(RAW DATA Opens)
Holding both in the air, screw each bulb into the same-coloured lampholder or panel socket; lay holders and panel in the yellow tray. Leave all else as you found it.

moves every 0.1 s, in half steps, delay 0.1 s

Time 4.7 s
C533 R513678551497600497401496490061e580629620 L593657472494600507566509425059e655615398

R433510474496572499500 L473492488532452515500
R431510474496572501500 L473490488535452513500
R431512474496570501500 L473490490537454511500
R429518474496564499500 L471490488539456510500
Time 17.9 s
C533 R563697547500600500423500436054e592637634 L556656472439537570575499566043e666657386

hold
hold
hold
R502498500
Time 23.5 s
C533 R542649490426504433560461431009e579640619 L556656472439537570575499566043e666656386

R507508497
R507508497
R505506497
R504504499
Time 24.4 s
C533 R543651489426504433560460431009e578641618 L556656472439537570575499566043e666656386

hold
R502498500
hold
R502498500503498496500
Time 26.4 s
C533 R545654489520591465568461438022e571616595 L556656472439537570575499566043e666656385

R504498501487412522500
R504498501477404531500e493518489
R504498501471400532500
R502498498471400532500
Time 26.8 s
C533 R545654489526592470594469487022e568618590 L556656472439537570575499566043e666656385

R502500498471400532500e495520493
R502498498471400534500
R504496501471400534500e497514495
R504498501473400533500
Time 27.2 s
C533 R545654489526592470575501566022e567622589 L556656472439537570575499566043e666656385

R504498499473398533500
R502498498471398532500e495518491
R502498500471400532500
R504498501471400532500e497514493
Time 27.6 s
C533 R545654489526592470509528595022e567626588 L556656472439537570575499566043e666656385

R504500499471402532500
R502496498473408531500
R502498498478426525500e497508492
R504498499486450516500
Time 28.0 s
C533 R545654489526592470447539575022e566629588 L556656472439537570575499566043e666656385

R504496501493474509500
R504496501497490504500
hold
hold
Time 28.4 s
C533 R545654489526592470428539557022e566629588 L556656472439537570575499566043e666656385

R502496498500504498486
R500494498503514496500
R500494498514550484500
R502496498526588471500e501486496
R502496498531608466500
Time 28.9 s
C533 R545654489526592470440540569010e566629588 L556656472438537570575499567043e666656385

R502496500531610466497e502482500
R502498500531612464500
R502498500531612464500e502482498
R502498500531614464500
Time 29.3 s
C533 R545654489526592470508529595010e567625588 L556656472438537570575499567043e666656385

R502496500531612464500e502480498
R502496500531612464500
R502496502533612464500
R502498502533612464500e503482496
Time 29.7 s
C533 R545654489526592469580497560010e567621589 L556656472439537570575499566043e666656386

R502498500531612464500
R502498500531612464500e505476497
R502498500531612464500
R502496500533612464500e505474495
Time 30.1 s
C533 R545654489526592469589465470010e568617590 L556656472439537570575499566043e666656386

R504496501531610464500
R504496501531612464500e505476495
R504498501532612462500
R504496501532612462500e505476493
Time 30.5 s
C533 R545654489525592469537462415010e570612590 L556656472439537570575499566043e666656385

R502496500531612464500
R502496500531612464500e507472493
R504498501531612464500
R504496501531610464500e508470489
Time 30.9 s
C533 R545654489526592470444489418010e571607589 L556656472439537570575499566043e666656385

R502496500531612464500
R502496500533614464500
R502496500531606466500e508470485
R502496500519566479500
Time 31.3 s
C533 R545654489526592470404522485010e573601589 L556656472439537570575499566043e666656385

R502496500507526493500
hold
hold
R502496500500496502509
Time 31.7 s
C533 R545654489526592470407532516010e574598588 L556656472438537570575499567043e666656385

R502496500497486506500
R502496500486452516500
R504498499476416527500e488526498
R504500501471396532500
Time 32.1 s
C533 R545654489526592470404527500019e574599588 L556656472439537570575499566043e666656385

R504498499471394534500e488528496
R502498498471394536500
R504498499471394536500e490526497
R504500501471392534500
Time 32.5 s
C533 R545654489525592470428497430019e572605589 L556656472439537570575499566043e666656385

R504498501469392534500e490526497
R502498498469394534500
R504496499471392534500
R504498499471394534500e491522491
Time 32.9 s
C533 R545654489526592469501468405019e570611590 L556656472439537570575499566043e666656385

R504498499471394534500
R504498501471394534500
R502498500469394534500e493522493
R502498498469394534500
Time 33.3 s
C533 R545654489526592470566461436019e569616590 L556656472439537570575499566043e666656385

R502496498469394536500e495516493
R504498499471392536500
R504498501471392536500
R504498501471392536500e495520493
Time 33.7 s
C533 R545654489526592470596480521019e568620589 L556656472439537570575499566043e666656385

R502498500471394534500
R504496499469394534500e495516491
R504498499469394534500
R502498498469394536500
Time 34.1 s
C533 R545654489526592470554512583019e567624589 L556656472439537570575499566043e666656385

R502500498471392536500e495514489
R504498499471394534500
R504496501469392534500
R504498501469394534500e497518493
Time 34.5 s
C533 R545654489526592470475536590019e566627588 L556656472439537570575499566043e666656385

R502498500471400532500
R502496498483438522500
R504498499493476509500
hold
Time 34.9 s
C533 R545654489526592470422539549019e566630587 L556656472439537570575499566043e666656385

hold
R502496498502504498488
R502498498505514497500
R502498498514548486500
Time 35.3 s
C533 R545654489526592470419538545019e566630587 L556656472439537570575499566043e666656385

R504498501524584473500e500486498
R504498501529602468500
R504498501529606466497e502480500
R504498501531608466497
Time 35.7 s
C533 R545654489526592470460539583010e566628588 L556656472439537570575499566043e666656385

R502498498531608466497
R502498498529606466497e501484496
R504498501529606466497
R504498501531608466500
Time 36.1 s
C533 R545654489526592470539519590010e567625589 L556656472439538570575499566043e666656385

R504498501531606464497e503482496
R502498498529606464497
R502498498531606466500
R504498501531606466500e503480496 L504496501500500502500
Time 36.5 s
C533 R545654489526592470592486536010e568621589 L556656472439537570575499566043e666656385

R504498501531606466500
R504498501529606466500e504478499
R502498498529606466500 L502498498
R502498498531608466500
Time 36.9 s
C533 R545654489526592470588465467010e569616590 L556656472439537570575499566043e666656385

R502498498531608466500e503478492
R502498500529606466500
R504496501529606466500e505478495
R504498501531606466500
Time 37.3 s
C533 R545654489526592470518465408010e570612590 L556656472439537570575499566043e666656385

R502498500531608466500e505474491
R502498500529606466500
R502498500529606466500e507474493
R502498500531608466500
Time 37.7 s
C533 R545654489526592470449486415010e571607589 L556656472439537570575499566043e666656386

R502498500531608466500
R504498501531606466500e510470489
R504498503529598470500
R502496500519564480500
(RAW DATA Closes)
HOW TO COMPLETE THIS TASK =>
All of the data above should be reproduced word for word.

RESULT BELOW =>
Holding both in the air, screw each bulb into the same-coloured lampholder or panel socket; lay holders and panel in the yellow tray. Leave all else as you found it.

moves every 0.1 s, in half steps, delay 0.1 s

Time 4.7 s
C533 R513678551497600497401496490061e580629620 L593657472494600507566509425059e655615398

R433510474496572499500 L473492488532452515500
R431510474496572501500 L473490488535452513500
R431512474496570501500 L473490490537454511500
R429518474496564499500 L471490488539456510500
Time 17.9 s
C533 R563697547500600500423500436054e592637634 L556656472439537570575499566043e666657386

hold
hold
hold
R502498500
Time 23.5 s
C533 R542649490426504433560461431009e579640619 L556656472439537570575499566043e666656386

R507508497
R507508497
R505506497
R504504499
Time 24.4 s
C533 R543651489426504433560460431009e578641618 L556656472439537570575499566043e666656386

hold
R502498500
hold
R502498500503498496500
Time 26.4 s
C533 R545654489520591465568461438022e571616595 L556656472439537570575499566043e666656385

R504498501487412522500
R504498501477404531500e493518489
R504498501471400532500
R502498498471400532500
Time 26.8 s
C533 R545654489526592470594469487022e568618590 L556656472439537570575499566043e666656385

R502500498471400532500e495520493
R502498498471400534500
R504496501471400534500e497514495
R504498501473400533500
Time 27.2 s
C533 R545654489526592470575501566022e567622589 L556656472439537570575499566043e666656385

R504498499473398533500
R502498498471398532500e495518491
R502498500471400532500
R504498501471400532500e497514493
Time 27.6 s
C533 R545654489526592470509528595022e567626588 L556656472439537570575499566043e666656385

R504500499471402532500
R502496498473408531500
R502498498478426525500e497508492
R504498499486450516500
Time 28.0 s
C533 R545654489526592470447539575022e566629588 L556656472439537570575499566043e666656385

R504496501493474509500
R504496501497490504500
hold
hold
Time 28.4 s
C533 R545654489526592470428539557022e566629588 L556656472439537570575499566043e666656385

R502496498500504498486
R500494498503514496500
R500494498514550484500
R502496498526588471500e501486496
R502496498531608466500
Time 28.9 s
C533 R545654489526592470440540569010e566629588 L556656472438537570575499567043e666656385

R502496500531610466497e502482500
R502498500531612464500
R502498500531612464500e502482498
R502498500531614464500
Time 29.3 s
C533 R545654489526592470508529595010e567625588 L556656472438537570575499567043e666656385

R502496500531612464500e502480498
R502496500531612464500
R502496502533612464500
R502498502533612464500e503482496
Time 29.7 s
C533 R545654489526592469580497560010e567621589 L556656472439537570575499566043e666656386

R502498500531612464500
R502498500531612464500e505476497
R502498500531612464500
R502496500533612464500e505474495
Time 30.1 s
C533 R545654489526592469589465470010e568617590 L556656472439537570575499566043e666656386

R504496501531610464500
R504496501531612464500e505476495
R504498501532612462500
R504496501532612462500e505476493
Time 30.5 s
C533 R545654489525592469537462415010e570612590 L556656472439537570575499566043e666656385

R502496500531612464500
R502496500531612464500e507472493
R504498501531612464500
R504496501531610464500e508470489
Time 30.9 s
C533 R545654489526592470444489418010e571607589 L556656472439537570575499566043e666656385

R502496500531612464500
R502496500533614464500
R502496500531606466500e508470485
R502496500519566479500
Time 31.3 s
C533 R545654489526592470404522485010e573601589 L556656472439537570575499566043e666656385

R502496500507526493500
hold
hold
R502496500500496502509
Time 31.7 s
C533 R545654489526592470407532516010e574598588 L556656472438537570575499567043e666656385

R502496500497486506500
R502496500486452516500
R504498499476416527500e488526498
R504500501471396532500
Time 32.1 s
C533 R545654489526592470404527500019e574599588 L556656472439537570575499566043e666656385

R504498499471394534500e488528496
R502498498471394536500
R504498499471394536500e490526497
R504500501471392534500
Time 32.5 s
C533 R545654489525592470428497430019e572605589 L556656472439537570575499566043e666656385

R504498501469392534500e490526497
R502498498469394534500
R504496499471392534500
R504498499471394534500e491522491
Time 32.9 s
C533 R545654489526592469501468405019e570611590 L556656472439537570575499566043e666656385

R504498499471394534500
R504498501471394534500
R502498500469394534500e493522493
R502498498469394534500
Time 33.3 s
C533 R545654489526592470566461436019e569616590 L556656472439537570575499566043e666656385

R502496498469394536500e495516493
R504498499471392536500
R504498501471392536500
R504498501471392536500e495520493
Time 33.7 s
C533 R545654489526592470596480521019e568620589 L556656472439537570575499566043e666656385

R502498500471394534500
R504496499469394534500e495516491
R504498499469394534500
R502498498469394536500
Time 34.1 s
C533 R545654489526592470554512583019e567624589 L556656472439537570575499566043e666656385

R502500498471392536500e495514489
R504498499471394534500
R504496501469392534500
R504498501469394534500e497518493
Time 34.5 s
C533 R545654489526592470475536590019e566627588 L556656472439537570575499566043e666656385

R502498500471400532500
R502496498483438522500
R504498499493476509500
hold
Time 34.9 s
C533 R545654489526592470422539549019e566630587 L556656472439537570575499566043e666656385

hold
R502496498502504498488
R502498498505514497500
R502498498514548486500
Time 35.3 s
C533 R545654489526592470419538545019e566630587 L556656472439537570575499566043e666656385

R504498501524584473500e500486498
R504498501529602468500
R504498501529606466497e502480500
R504498501531608466497
Time 35.7 s
C533 R545654489526592470460539583010e566628588 L556656472439537570575499566043e666656385

R502498498531608466497
R502498498529606466497e501484496
R504498501529606466497
R504498501531608466500
Time 36.1 s
C533 R545654489526592470539519590010e567625589 L556656472439538570575499566043e666656385

R504498501531606464497e503482496
R502498498529606464497
R502498498531606466500
R504498501531606466500e503480496 L504496501500500502500
Time 36.5 s
C533 R545654489526592470592486536010e568621589 L556656472439537570575499566043e666656385

R504498501531606466500
R504498501529606466500e504478499
R502498498529606466500 L502498498
R502498498531608466500
Time 36.9 s
C533 R545654489526592470588465467010e569616590 L556656472439537570575499566043e666656385

R502498498531608466500e503478492
R502498500529606466500
R504496501529606466500e505478495
R504498501531606466500
Time 37.3 s
C533 R545654489526592470518465408010e570612590 L556656472439537570575499566043e666656385

R502498500531608466500e505474491
R502498500529606466500
R502498500529606466500e507474493
R502498500531608466500
Time 37.7 s
C533 R545654489526592470449486415010e571607589 L556656472439537570575499566043e666656386

R502498500531608466500
R504498501531606466500e510470489
R504498503529598470500
R502496500519564480500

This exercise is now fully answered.